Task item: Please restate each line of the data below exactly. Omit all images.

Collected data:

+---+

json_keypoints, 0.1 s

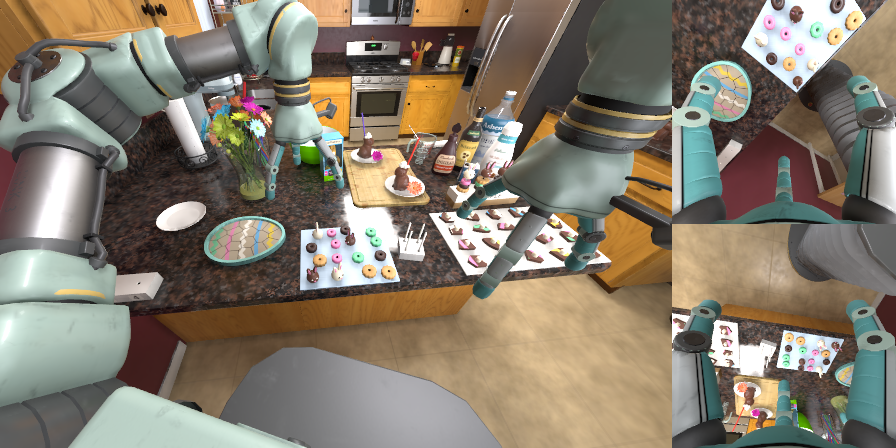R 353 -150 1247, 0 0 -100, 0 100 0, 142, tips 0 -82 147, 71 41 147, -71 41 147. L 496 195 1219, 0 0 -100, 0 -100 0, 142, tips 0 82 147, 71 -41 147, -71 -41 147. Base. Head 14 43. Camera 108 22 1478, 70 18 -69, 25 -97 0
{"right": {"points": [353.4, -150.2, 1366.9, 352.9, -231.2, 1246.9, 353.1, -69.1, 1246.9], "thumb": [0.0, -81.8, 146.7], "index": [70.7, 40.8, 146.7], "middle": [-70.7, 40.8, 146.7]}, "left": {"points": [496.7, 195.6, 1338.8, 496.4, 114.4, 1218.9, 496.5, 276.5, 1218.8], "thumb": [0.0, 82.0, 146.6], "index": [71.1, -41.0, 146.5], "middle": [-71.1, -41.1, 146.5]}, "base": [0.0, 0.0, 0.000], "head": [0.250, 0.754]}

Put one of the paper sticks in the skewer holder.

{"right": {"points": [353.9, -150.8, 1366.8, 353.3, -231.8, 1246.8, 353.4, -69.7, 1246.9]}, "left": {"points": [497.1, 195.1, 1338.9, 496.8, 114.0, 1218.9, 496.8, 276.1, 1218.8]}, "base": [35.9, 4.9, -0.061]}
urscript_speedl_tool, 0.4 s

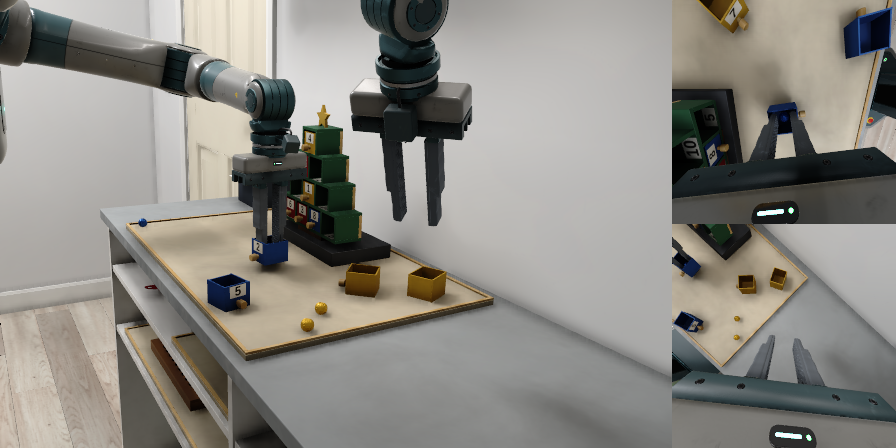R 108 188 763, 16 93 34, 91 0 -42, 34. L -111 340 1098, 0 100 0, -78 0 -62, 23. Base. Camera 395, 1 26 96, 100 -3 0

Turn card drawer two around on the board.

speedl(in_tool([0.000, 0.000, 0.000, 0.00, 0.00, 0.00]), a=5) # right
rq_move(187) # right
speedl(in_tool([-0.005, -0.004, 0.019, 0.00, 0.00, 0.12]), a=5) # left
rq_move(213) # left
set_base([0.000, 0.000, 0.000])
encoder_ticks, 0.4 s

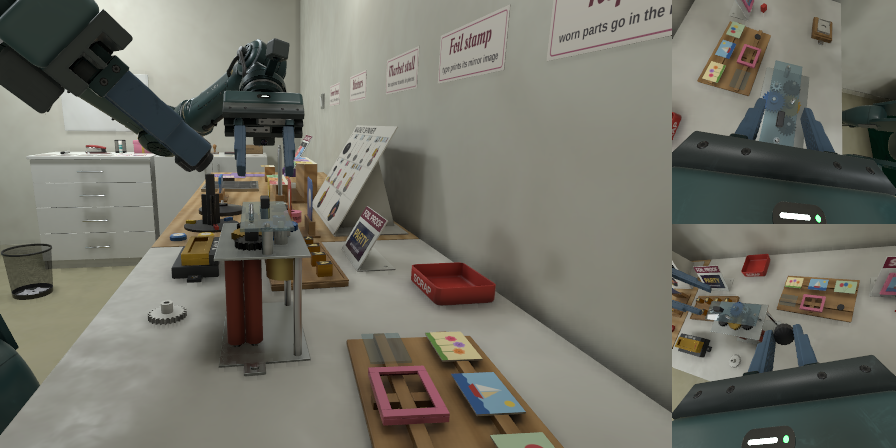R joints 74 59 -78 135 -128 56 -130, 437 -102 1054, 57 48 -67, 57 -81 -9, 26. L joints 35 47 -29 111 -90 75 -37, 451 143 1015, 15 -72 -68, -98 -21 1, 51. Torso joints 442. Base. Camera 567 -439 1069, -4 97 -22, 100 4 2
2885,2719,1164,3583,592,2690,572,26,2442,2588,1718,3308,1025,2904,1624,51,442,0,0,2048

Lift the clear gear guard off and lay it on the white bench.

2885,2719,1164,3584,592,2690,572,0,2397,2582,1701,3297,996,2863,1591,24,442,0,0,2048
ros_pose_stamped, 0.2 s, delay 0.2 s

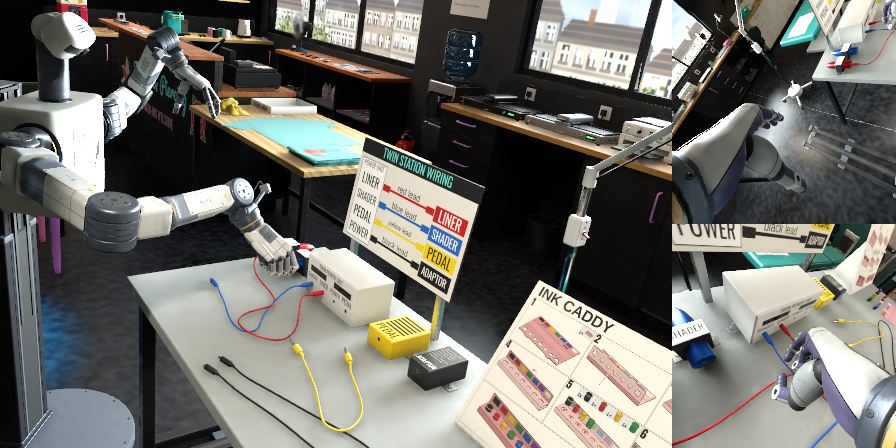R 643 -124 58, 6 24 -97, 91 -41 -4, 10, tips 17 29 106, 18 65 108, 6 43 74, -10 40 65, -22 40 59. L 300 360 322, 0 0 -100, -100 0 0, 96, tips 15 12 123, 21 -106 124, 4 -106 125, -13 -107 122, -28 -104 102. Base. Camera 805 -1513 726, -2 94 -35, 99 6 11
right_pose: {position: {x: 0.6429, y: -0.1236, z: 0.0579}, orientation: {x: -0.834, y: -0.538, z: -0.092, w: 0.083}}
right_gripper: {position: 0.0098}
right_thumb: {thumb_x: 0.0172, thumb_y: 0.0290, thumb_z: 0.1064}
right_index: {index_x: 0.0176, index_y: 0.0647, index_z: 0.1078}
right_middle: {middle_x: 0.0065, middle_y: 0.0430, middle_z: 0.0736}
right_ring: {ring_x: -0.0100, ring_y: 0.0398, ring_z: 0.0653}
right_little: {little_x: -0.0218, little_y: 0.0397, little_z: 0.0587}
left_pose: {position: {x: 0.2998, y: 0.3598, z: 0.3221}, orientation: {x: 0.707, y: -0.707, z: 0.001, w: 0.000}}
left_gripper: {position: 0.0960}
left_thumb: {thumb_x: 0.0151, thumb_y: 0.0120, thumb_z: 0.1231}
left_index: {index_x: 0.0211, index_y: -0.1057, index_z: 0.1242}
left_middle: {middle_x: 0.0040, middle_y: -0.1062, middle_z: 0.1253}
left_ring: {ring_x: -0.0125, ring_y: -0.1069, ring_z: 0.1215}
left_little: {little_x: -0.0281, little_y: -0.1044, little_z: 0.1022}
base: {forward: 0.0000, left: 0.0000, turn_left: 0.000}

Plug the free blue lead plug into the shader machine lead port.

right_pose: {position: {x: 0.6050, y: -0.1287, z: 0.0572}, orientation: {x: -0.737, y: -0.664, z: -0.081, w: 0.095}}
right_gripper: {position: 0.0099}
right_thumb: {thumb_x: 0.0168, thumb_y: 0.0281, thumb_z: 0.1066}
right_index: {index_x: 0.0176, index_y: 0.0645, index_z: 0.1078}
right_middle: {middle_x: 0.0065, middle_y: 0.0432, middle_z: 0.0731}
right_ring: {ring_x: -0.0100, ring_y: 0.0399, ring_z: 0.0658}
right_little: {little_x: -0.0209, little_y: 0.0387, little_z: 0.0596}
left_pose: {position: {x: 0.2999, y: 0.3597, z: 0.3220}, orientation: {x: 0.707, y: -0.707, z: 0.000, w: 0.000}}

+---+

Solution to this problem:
json_keypoints, 0.1 s

R 353 -150 1247, 0 0 -100, 0 100 0, 142, tips 0 -82 147, 71 41 147, -71 41 147. L 496 195 1219, 0 0 -100, 0 -100 0, 142, tips 0 82 147, 71 -41 147, -71 -41 147. Base. Head 14 43. Camera 108 22 1478, 70 18 -69, 25 -97 0
{"right": {"points": [353.4, -150.2, 1366.9, 352.9, -231.2, 1246.9, 353.1, -69.1, 1246.9], "thumb": [0.0, -81.8, 146.7], "index": [70.7, 40.8, 146.7], "middle": [-70.7, 40.8, 146.7]}, "left": {"points": [496.7, 195.6, 1338.8, 496.4, 114.4, 1218.9, 496.5, 276.5, 1218.8], "thumb": [0.0, 82.0, 146.6], "index": [71.1, -41.0, 146.5], "middle": [-71.1, -41.1, 146.5]}, "base": [0.0, 0.0, 0.000], "head": [0.250, 0.754]}

Put one of the paper sticks in the skewer holder.

{"right": {"points": [353.9, -150.8, 1366.8, 353.3, -231.8, 1246.8, 353.4, -69.7, 1246.9]}, "left": {"points": [497.1, 195.1, 1338.9, 496.8, 114.0, 1218.9, 496.8, 276.1, 1218.8]}, "base": [35.9, 4.9, -0.061]}
urscript_speedl_tool, 0.4 s

R 108 188 763, 16 93 34, 91 0 -42, 34. L -111 340 1098, 0 100 0, -78 0 -62, 23. Base. Camera 395, 1 26 96, 100 -3 0

Turn card drawer two around on the board.

speedl(in_tool([0.000, 0.000, 0.000, 0.00, 0.00, 0.00]), a=5) # right
rq_move(187) # right
speedl(in_tool([-0.005, -0.004, 0.019, 0.00, 0.00, 0.12]), a=5) # left
rq_move(213) # left
set_base([0.000, 0.000, 0.000])
encoder_ticks, 0.4 s

R joints 74 59 -78 135 -128 56 -130, 437 -102 1054, 57 48 -67, 57 -81 -9, 26. L joints 35 47 -29 111 -90 75 -37, 451 143 1015, 15 -72 -68, -98 -21 1, 51. Torso joints 442. Base. Camera 567 -439 1069, -4 97 -22, 100 4 2
2885,2719,1164,3583,592,2690,572,26,2442,2588,1718,3308,1025,2904,1624,51,442,0,0,2048

Lift the clear gear guard off and lay it on the white bench.

2885,2719,1164,3584,592,2690,572,0,2397,2582,1701,3297,996,2863,1591,24,442,0,0,2048
ros_pose_stamped, 0.2 s, delay 0.2 s

R 643 -124 58, 6 24 -97, 91 -41 -4, 10, tips 17 29 106, 18 65 108, 6 43 74, -10 40 65, -22 40 59. L 300 360 322, 0 0 -100, -100 0 0, 96, tips 15 12 123, 21 -106 124, 4 -106 125, -13 -107 122, -28 -104 102. Base. Camera 805 -1513 726, -2 94 -35, 99 6 11
right_pose: {position: {x: 0.6429, y: -0.1236, z: 0.0579}, orientation: {x: -0.834, y: -0.538, z: -0.092, w: 0.083}}
right_gripper: {position: 0.0098}
right_thumb: {thumb_x: 0.0172, thumb_y: 0.0290, thumb_z: 0.1064}
right_index: {index_x: 0.0176, index_y: 0.0647, index_z: 0.1078}
right_middle: {middle_x: 0.0065, middle_y: 0.0430, middle_z: 0.0736}
right_ring: {ring_x: -0.0100, ring_y: 0.0398, ring_z: 0.0653}
right_little: {little_x: -0.0218, little_y: 0.0397, little_z: 0.0587}
left_pose: {position: {x: 0.2998, y: 0.3598, z: 0.3221}, orientation: {x: 0.707, y: -0.707, z: 0.001, w: 0.000}}
left_gripper: {position: 0.0960}
left_thumb: {thumb_x: 0.0151, thumb_y: 0.0120, thumb_z: 0.1231}
left_index: {index_x: 0.0211, index_y: -0.1057, index_z: 0.1242}
left_middle: {middle_x: 0.0040, middle_y: -0.1062, middle_z: 0.1253}
left_ring: {ring_x: -0.0125, ring_y: -0.1069, ring_z: 0.1215}
left_little: {little_x: -0.0281, little_y: -0.1044, little_z: 0.1022}
base: {forward: 0.0000, left: 0.0000, turn_left: 0.000}

Plug the free blue lead plug into the shader machine lead port.

right_pose: {position: {x: 0.6050, y: -0.1287, z: 0.0572}, orientation: {x: -0.737, y: -0.664, z: -0.081, w: 0.095}}
right_gripper: {position: 0.0099}
right_thumb: {thumb_x: 0.0168, thumb_y: 0.0281, thumb_z: 0.1066}
right_index: {index_x: 0.0176, index_y: 0.0645, index_z: 0.1078}
right_middle: {middle_x: 0.0065, middle_y: 0.0432, middle_z: 0.0731}
right_ring: {ring_x: -0.0100, ring_y: 0.0399, ring_z: 0.0658}
right_little: {little_x: -0.0209, little_y: 0.0387, little_z: 0.0596}
left_pose: {position: {x: 0.2999, y: 0.3597, z: 0.3220}, orientation: {x: 0.707, y: -0.707, z: 0.000, w: 0.000}}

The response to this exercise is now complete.